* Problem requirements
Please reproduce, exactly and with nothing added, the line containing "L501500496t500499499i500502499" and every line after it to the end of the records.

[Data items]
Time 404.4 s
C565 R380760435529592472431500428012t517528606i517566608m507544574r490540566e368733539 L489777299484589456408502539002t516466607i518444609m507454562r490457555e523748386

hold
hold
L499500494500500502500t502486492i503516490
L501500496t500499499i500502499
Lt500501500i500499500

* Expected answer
L501500496t500499499i500502499
Lt500501500i500499500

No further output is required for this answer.